The run produced 40/40 successful streams, 8 control streams,
`control_ack_p95_ms=1`, `bulk_ack_p95_ms=2`,
`route_pressure.active_total=0`, and matching acquire/release counts.
- Verified shared-host mixed failover stress:
`powershell -ExecutionPolicy Bypass -File scripts/fabric/fabric-loadtest-docker-smoke.ps1 -DockerContext test-docker -SkipBuild -TuneUdpBuffers -Nodes 4 -Streams 1000 -Concurrency 128 -BytesPerStream 1048576 -PayloadSize 65536 -FailTarget 0 -FailAfter 100ms -ControlEvery 20 -ControlBytesPerStream 4096 -MaxControlAckP95Ms 100`.
Latest run `fabric-loadtest-20260516-160751` produced 1000/1000 successful
streams, 250 failover events after the planned target kill, 50 control
streams, `control_ack_p95_ms=3`, `bulk_ack_p95_ms=6`, `ack_p95_ms=6`,
`ack_p99_ms=8`, `route_attempts_total=1250`,
`route_pressure.active_total=0`, `max_active_total=128`, and matching
acquire/release counts. Full JSON artifacts are written under
`artifacts/fabric-loadtest`.
- Verified shared-host mixed degradation/migration stress:
`powershell -ExecutionPolicy Bypass -File scripts/fabric/fabric-loadtest-docker-smoke.ps1 -DockerContext test-docker -TuneUdpBuffers -Nodes 4 -Streams 200 -Concurrency 32 -BytesPerStream 8388608 -PayloadSize 65536 -FailTarget -1 -ImpairTarget 0 -ImpairDelay 200ms -ImpairLoss 0.5% -ImpairAfter 50ms -MigrateSlowStreams -MaxAckMs 30 -ControlEvery 10 -ControlBytesPerStream 4096 -MaxControlAckP95Ms 100`.

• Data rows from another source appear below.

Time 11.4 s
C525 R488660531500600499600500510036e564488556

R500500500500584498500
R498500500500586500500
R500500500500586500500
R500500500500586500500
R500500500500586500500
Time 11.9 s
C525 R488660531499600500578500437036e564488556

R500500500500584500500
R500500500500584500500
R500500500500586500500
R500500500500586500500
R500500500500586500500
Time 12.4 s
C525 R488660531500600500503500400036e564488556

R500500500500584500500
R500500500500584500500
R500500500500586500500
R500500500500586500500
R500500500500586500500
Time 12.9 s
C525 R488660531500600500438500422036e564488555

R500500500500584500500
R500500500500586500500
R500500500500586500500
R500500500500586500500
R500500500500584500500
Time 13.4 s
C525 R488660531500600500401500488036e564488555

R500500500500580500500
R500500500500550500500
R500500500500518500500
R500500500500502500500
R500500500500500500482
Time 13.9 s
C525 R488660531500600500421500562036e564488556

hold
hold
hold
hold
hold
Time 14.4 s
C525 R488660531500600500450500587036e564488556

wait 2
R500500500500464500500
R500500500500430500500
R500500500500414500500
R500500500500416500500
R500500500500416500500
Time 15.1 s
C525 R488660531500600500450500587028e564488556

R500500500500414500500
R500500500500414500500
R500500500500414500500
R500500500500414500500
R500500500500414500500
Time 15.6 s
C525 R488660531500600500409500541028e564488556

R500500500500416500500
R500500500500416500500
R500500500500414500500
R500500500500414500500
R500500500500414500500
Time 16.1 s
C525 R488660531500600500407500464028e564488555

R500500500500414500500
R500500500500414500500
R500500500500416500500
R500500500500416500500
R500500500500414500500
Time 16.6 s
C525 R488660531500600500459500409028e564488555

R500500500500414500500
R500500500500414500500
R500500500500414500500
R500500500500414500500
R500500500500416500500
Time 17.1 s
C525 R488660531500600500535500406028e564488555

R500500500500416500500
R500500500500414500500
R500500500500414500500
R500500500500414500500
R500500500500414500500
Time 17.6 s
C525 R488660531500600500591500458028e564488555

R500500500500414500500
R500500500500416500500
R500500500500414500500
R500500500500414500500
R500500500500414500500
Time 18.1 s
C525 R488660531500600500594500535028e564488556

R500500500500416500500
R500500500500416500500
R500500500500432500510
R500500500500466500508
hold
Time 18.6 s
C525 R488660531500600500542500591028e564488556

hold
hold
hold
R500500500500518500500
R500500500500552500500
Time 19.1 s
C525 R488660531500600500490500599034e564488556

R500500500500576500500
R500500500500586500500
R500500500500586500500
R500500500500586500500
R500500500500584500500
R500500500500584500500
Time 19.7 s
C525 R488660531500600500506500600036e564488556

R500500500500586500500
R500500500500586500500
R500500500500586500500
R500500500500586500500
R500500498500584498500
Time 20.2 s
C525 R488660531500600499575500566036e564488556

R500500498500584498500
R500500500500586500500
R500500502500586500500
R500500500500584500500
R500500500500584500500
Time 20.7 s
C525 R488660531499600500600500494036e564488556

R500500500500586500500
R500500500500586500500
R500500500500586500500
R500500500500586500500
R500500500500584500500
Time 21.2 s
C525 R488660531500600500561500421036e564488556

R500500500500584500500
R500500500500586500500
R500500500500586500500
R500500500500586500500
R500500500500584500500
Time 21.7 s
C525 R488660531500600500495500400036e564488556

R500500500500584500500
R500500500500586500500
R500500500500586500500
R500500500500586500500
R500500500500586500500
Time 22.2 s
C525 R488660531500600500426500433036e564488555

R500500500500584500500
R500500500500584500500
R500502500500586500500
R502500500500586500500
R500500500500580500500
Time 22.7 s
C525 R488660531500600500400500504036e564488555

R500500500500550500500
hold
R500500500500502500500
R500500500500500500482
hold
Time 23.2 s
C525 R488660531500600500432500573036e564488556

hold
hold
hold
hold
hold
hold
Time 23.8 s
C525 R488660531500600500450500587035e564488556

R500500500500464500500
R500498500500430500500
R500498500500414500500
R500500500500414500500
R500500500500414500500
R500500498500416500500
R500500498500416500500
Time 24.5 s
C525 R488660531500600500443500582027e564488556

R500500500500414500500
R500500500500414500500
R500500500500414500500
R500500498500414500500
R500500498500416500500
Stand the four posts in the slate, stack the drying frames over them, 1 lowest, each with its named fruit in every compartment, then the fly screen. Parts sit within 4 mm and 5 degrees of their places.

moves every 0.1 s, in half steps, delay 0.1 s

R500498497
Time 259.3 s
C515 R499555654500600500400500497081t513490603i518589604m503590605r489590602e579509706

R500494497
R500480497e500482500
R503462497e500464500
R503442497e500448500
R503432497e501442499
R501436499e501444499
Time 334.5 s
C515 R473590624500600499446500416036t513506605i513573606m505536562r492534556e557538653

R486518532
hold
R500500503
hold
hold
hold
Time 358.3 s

The run produced 200/200 successful streams, 9 migration events,
20 control streams, `control_ack_p95_ms=2`, `bulk_ack_p95_ms=7`,
`route_pressure.active_total=0`, `max_active_total=32`, and matching
acquire/release counts.
- Latest shared-host degradation/migration gate:
`fabric-loadtest-20260516-160710` with 160 streams, 32 concurrency, 4 MiB
bulk streams, 180 ms + 0.5% induced impairment after 50 ms produced 160/160
successful streams, 12 slow-ACK migrations, degraded-target quarantine,
`control_ack_p95_ms=3`, `bulk_ack_p95_ms=180`,
`route_pressure.active_total=0`, `max_active_total=32`, and matching
acquire/release counts.
- Short shared-host soak gate:
`fabric-loadtest-20260516-160943` with `-Duration 45s`, 1200 streams,
96 concurrency, four healthy targets, and mixed control/bulk traffic produced
1200/1200 successful streams, even 300/300/300/300 target distribution,
`channel_opens=1200`, `channel_closes=1200`, `channel_leaks=0`,
`control_ack_p95_ms=4`, `ack_p95_ms=5`, `ack_p99_ms=8`,
`route_pressure.active_total=0`, `max_active_total=96`, and matching
acquire/release counts.
- Continuous soak mode is now explicit: add `-Soak -Duration 30m` or
`-Soak -Duration 120m` to the Docker runner. In soak mode workers keep
creating and closing logical channels until the duration expires, instead of
stopping after a fixed stream list. This is the required gate for memory,
goroutine, file descriptor, QUIC stream, and route-pressure stability.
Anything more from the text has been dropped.